4. A lifting sling with a detachable sheath according to claim 3, characterized in that, A second drive motor (14) is installed on one side of the first rectangular shell (2). The first rectangular shell (2) is rotatably connected to a second rotating rod (15) which is fixedly connected to the output end of the second drive motor (14). A first bevel gear (16) is fixedly connected to one end of the second rotating rod (15). A threaded rod (17) is rotatably connected to the first rectangular shell (2). A second bevel gear (18) is fixedly connected to one end of the threaded rod (17). The second bevel gear (18) meshes with the first bevel gear (16). A first moving block (19) is threadedly connected to the threaded rod (17). The bottom of the first moving block (19) is fixedly connected to the top of the second rectangular shell (3).

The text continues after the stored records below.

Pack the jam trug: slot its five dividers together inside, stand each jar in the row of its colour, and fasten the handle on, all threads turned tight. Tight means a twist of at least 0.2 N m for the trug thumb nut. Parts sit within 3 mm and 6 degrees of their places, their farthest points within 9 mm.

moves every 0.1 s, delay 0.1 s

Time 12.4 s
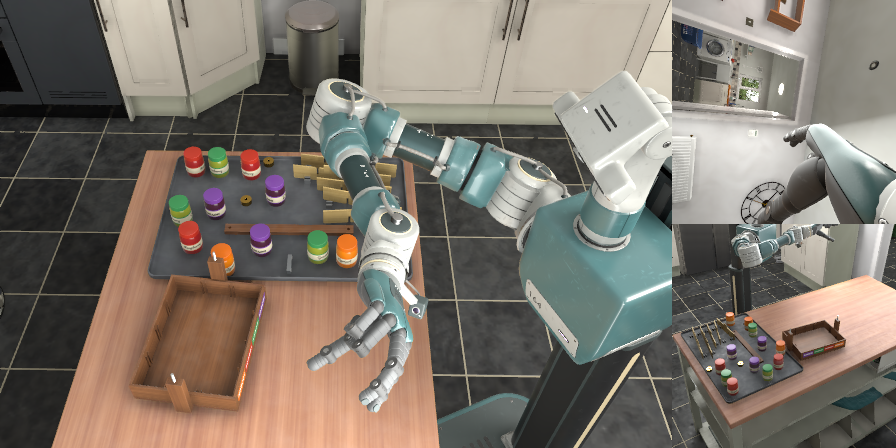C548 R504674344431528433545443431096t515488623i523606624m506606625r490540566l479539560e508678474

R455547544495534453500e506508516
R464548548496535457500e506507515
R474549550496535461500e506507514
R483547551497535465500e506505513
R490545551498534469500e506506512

5. A lifting sling with a detachable sheath according to claim 4, characterized in that, The adjustment mechanism includes a third drive motor (20) installed on one side of the second rectangular shell (3). The second rectangular shell (3) is rotatably connected to a third rotating rod (21) which is fixedly connected to the output end of the third drive motor (20). One end of the third rotating rod (21) is fixedly connected to a second gear (22). A circular rod (23) is fixedly connected inside the second rectangular shell (3). The circular rod (23) has a circular hole. The third rotating rod (21) is located inside the circular hole. One end of the external threaded tube (7) is rotatably connected to the inner wall of the second rectangular shell (3). The circular rod (23) is located in the inner diameter of the external threaded tube (7). One end of the external threaded tube (7) is fixedly connected to an end face gear (24). The end face gear (24) meshes with the second gear (22). The external threaded tube (7) is threadedly connected to a second moving block (25). One end of the steel cable (4) is fixedly connected to the bottom of the second moving block (25).

6. A lifting sling with a detachable sheath according to claim 5, characterized in that, Both ends of the steel cable (4) are fixedly connected with clamps (26), and the surface of the steel cable (4) is covered with a protective sleeve (27).